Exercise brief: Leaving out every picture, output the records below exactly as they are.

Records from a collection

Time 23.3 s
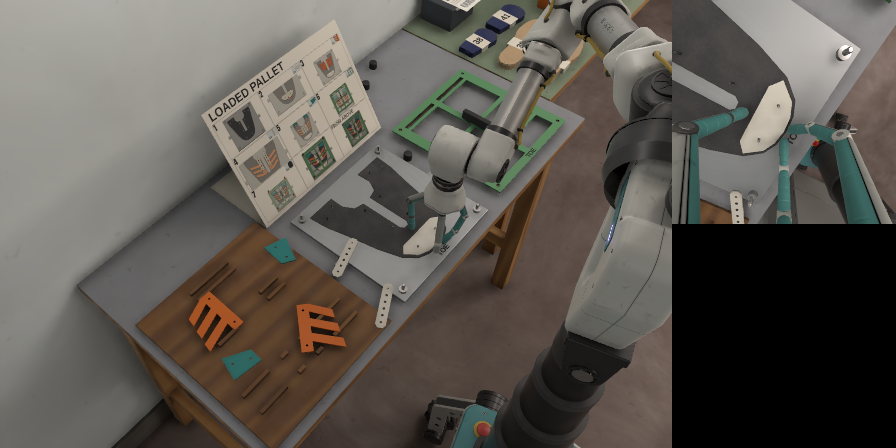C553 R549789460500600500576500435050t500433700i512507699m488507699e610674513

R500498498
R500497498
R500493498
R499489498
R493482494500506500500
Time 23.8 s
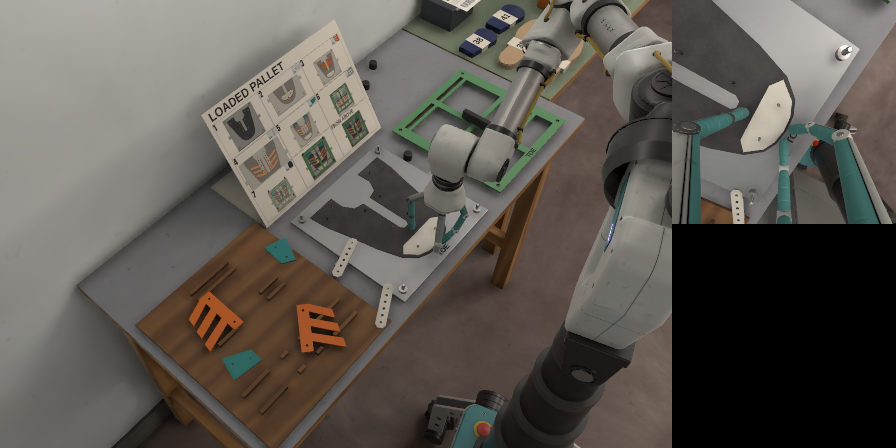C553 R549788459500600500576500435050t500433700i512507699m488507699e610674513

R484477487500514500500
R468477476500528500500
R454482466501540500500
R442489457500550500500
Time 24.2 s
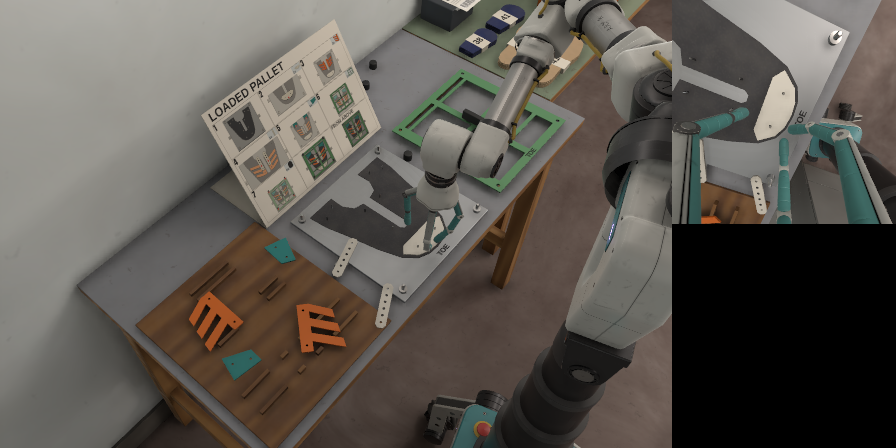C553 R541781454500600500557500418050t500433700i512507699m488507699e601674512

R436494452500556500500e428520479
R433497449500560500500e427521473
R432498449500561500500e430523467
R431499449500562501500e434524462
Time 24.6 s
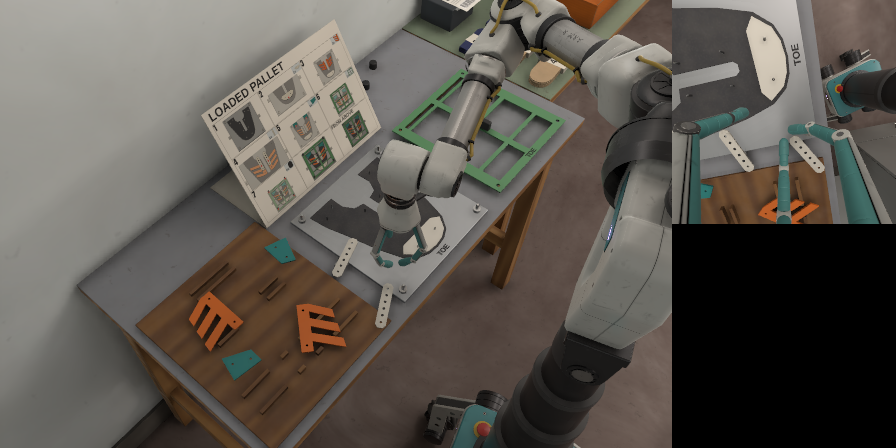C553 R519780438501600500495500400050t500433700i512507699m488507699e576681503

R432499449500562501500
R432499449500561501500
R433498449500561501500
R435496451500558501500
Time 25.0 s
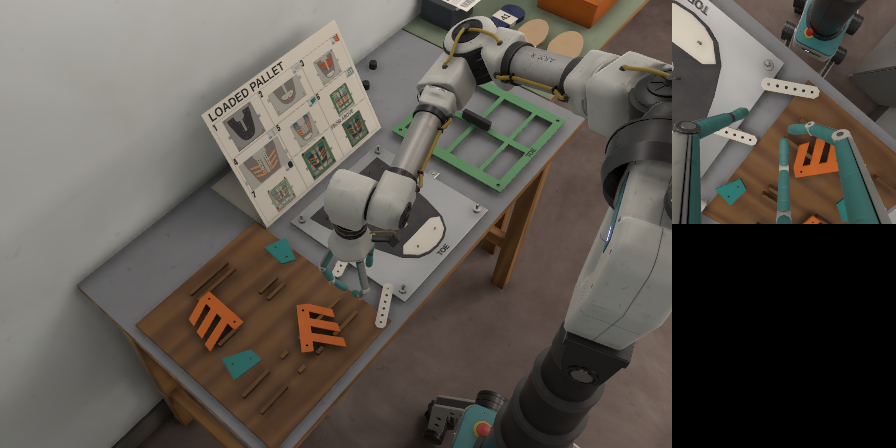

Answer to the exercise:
Time 23.3 s
C553 R549789460500600500576500435050t500433700i512507699m488507699e610674513

R500498498
R500497498
R500493498
R499489498
R493482494500506500500
Time 23.8 s
C553 R549788459500600500576500435050t500433700i512507699m488507699e610674513

R484477487500514500500
R468477476500528500500
R454482466501540500500
R442489457500550500500
Time 24.2 s
C553 R541781454500600500557500418050t500433700i512507699m488507699e601674512

R436494452500556500500e428520479
R433497449500560500500e427521473
R432498449500561500500e430523467
R431499449500562501500e434524462
Time 24.6 s
C553 R519780438501600500495500400050t500433700i512507699m488507699e576681503

R432499449500562501500
R432499449500561501500
R433498449500561501500
R435496451500558501500
Time 25.0 s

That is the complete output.